Inference optimizationThroughput

Continuous batching

Static batching wastes GPU. Continuous batching schedules requests at the iteration level, slotting new requests into the running batch as soon as a token slot opens up. This is how we keep H100s at 90%+ utilization under spiky load.

Why static batching fails

A static batch waits for every request to finish before starting the next batch. If request A produces 50 tokens and request B produces 500, the GPU is doing 90% padding work after token 50. Average GPU utilization in production with static batching: ~35%.

Continuous batching, in one paragraph

The scheduler runs a token-level loop. Each iteration: (1) sample the next token for every active request, (2) check which requests finished, (3) admit new requests into the freed slots. New requests start mid-iteration, not at the next batch boundary. The batch size grows and shrinks dynamically based on traffic.

The four knobs that matter

max_batch_sizedefault: 64 (H100) / 32 (L40S)

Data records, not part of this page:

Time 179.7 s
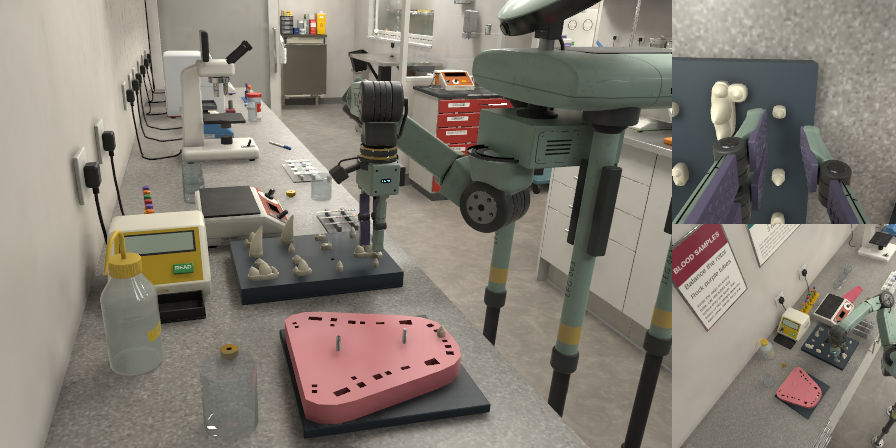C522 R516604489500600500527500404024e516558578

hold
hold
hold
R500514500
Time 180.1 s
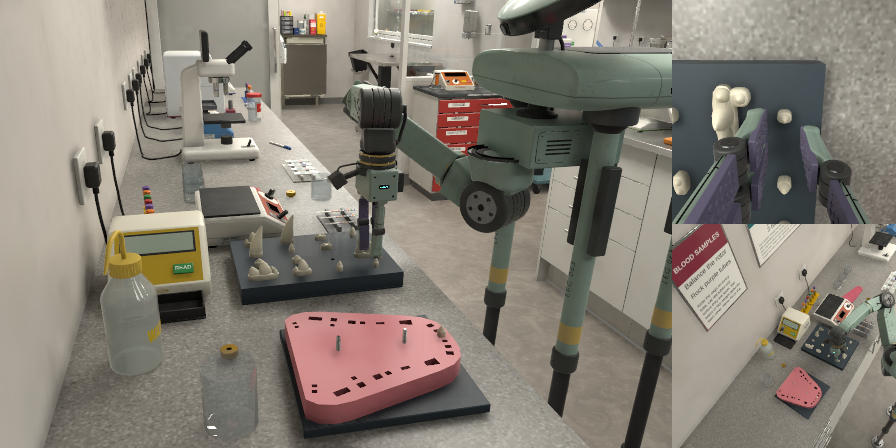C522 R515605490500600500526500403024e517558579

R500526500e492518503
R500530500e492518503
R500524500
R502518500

Hard cap on concurrent requests in flight. Increase if you have spare HBM and your traffic is latency-tolerant; decrease if P99 TTFT matters more.

max_num_batched_tokensdefault: 8192

Total tokens (across all sequences) processed per iteration. Bigger = better throughput at the cost of TTFT. We recommend leaving this alone unless you've profiled your workload.

prefill_chunk_sizedefault: 2048

Long prompts are split into chunks so they don't starve decode steps. This is what keeps long-context requests from blocking everyone else.

kv_block_sizedefault: 16 tokens

PagedAttention block size. Smaller blocks = less internal fragmentation but more bookkeeping overhead. 16 is the sweet spot for most workloads.

PagedAttention (KV cache management)

Continuous batching alone isn't enough — you also need PagedAttention to manage the KV cache. Each sequence's KV cache is stored in fixed-size blocks (16 tokens each by default), allocated on-demand from a global pool. When a sequence finishes, its blocks return to the pool immediately.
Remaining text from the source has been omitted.